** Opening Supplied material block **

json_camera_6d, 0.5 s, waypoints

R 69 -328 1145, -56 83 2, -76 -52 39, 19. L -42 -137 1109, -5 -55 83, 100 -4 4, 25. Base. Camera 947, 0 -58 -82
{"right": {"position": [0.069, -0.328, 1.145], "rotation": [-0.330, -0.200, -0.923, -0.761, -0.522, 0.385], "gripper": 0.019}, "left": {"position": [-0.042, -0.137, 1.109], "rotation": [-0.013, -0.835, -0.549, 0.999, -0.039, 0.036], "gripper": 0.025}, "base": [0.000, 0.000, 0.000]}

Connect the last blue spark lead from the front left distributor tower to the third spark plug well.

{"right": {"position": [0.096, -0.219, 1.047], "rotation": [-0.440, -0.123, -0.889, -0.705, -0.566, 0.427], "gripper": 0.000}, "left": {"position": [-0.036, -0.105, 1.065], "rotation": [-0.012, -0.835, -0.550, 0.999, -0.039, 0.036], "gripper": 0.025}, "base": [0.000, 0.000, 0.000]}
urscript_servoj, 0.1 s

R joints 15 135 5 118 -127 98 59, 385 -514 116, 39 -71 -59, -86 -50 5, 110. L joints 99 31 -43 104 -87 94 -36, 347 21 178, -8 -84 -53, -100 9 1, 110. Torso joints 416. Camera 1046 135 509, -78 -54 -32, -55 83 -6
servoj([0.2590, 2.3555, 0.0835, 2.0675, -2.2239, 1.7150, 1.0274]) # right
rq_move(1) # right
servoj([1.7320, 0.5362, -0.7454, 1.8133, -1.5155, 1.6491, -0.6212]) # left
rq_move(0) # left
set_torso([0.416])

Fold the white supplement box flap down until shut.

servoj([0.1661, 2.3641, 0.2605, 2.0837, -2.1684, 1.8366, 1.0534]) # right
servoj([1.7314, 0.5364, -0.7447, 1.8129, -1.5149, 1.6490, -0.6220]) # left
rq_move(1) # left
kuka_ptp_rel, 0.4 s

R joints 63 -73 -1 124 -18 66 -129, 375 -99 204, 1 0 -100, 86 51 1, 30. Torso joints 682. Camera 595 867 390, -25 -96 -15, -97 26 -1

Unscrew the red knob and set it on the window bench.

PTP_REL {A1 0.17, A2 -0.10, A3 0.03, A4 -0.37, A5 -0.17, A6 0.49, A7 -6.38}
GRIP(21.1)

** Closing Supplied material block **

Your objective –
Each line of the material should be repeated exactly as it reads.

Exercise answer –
json_camera_6d, 0.5 s, waypoints

R 69 -328 1145, -56 83 2, -76 -52 39, 19. L -42 -137 1109, -5 -55 83, 100 -4 4, 25. Base. Camera 947, 0 -58 -82
{"right": {"position": [0.069, -0.328, 1.145], "rotation": [-0.330, -0.200, -0.923, -0.761, -0.522, 0.385], "gripper": 0.019}, "left": {"position": [-0.042, -0.137, 1.109], "rotation": [-0.013, -0.835, -0.549, 0.999, -0.039, 0.036], "gripper": 0.025}, "base": [0.000, 0.000, 0.000]}

Connect the last blue spark lead from the front left distributor tower to the third spark plug well.

{"right": {"position": [0.096, -0.219, 1.047], "rotation": [-0.440, -0.123, -0.889, -0.705, -0.566, 0.427], "gripper": 0.000}, "left": {"position": [-0.036, -0.105, 1.065], "rotation": [-0.012, -0.835, -0.550, 0.999, -0.039, 0.036], "gripper": 0.025}, "base": [0.000, 0.000, 0.000]}
urscript_servoj, 0.1 s

R joints 15 135 5 118 -127 98 59, 385 -514 116, 39 -71 -59, -86 -50 5, 110. L joints 99 31 -43 104 -87 94 -36, 347 21 178, -8 -84 -53, -100 9 1, 110. Torso joints 416. Camera 1046 135 509, -78 -54 -32, -55 83 -6
servoj([0.2590, 2.3555, 0.0835, 2.0675, -2.2239, 1.7150, 1.0274]) # right
rq_move(1) # right
servoj([1.7320, 0.5362, -0.7454, 1.8133, -1.5155, 1.6491, -0.6212]) # left
rq_move(0) # left
set_torso([0.416])

Fold the white supplement box flap down until shut.

servoj([0.1661, 2.3641, 0.2605, 2.0837, -2.1684, 1.8366, 1.0534]) # right
servoj([1.7314, 0.5364, -0.7447, 1.8129, -1.5149, 1.6490, -0.6220]) # left
rq_move(1) # left
kuka_ptp_rel, 0.4 s

R joints 63 -73 -1 124 -18 66 -129, 375 -99 204, 1 0 -100, 86 51 1, 30. Torso joints 682. Camera 595 867 390, -25 -96 -15, -97 26 -1

Unscrew the red knob and set it on the window bench.

PTP_REL {A1 0.17, A2 -0.10, A3 0.03, A4 -0.37, A5 -0.17, A6 0.49, A7 -6.38}
GRIP(21.1)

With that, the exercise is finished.